Thursday, October 26, 2006

parshat Bereishit: Let Us Make Man -- Video

What is the meaning of Naaseh Adam Betzalmeinu? I would say on a peshat level it is just a syntactic artefact of the plural form (though NOT meaning, as we can see from immediate context) of Elokim. Which is in turn plural, just like certain other nouns which connote mastery. That this carryover of plural form is inconsistestly applied shouldn't matter, except to the extent that it leaves the door open to midrashic interpretation of the divergent yet perfectly syntactically acceptable form. (I also mention the idea that it is a nifal adjective - Adam was created in our (=people, says Moshe Rabbenu) form.

Check out the video here. Running time: About 3 minutes.


Steg (dos iz nit der šteg) said...

i like this videoblogging format, but you should try and look at the audience more ;-) .
I also like your practical use of the distinction between elohim and Elo-im.

What i find really intersting about נעשה אדם is that our monotheistic creation story has this anomalous plural that we spend all this mental energy trying to figure out... and in the polytheistic creation story of the Enuma Elish, Marduk says:

"My blood will I take and bone will I [fashion]
I will make man, that man may [...]
I will create man who shall inhabit the earth,
That the service of the gods may be established, and that their shrines may be built..."

Anonymous said...

Indeed, the looking at the audience is something I have to work on.

Part of the problem is that a lot of this is text based, so the temptation is always there to look down at the sefer in my lap.
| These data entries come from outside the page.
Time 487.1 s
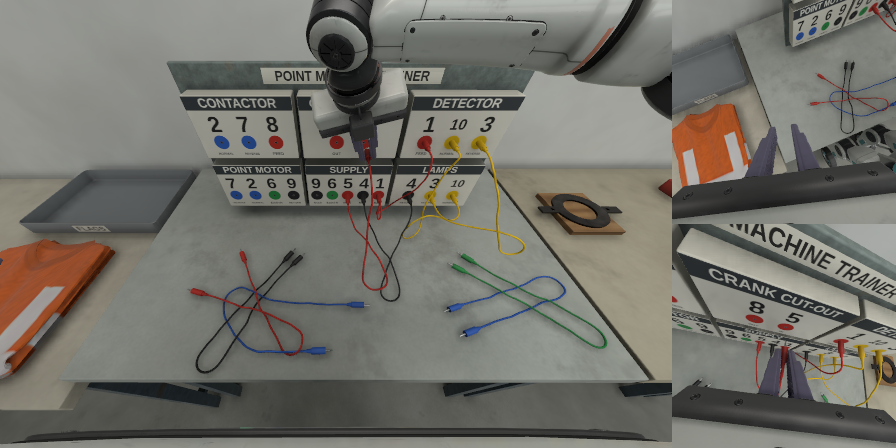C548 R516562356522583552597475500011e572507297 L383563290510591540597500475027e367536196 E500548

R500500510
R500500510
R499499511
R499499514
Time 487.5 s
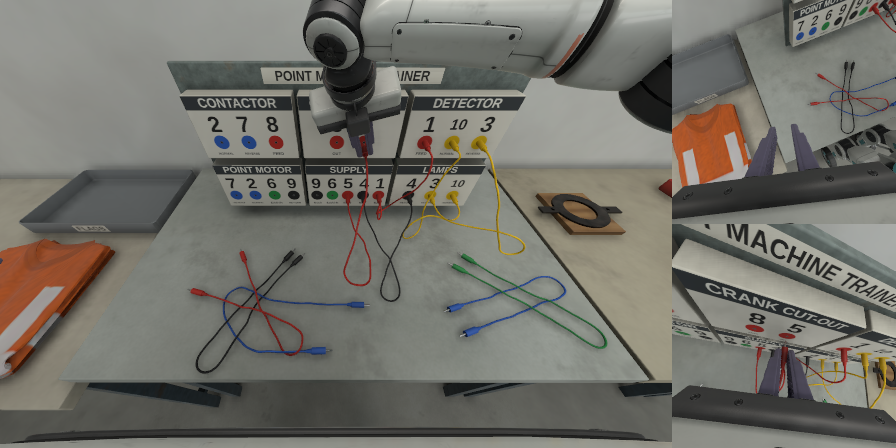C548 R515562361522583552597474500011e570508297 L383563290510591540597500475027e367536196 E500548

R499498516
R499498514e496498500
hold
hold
I think I'm getting better at it as time goes on.

A larger problem is that, as you mentioned earlier, not many will have the time or attention span (or for that matter, the earphones or speakers) to sit through videos. Text is better to quickly scan and skim.

But for the moment I'm trying to divide my posts and have some only text, some video, and some a mix, keep experimenting, and wait for the format to catch on.

Comparing to other creation accounts and the like is often fun, and perhaps profitable in some instances. Indeed, I'm likely to make mention of Gilgamesh in short order - there's an interesting snake and tree of life contrast.